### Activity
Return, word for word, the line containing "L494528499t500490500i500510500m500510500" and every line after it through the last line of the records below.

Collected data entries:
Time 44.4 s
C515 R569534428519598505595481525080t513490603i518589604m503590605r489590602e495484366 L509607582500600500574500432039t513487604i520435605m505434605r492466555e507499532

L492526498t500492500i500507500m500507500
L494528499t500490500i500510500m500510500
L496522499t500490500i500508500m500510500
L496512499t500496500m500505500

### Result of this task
L494528499t500490500i500510500m500510500
L496522499t500490500i500508500m500510500
L496512499t500496500m500505500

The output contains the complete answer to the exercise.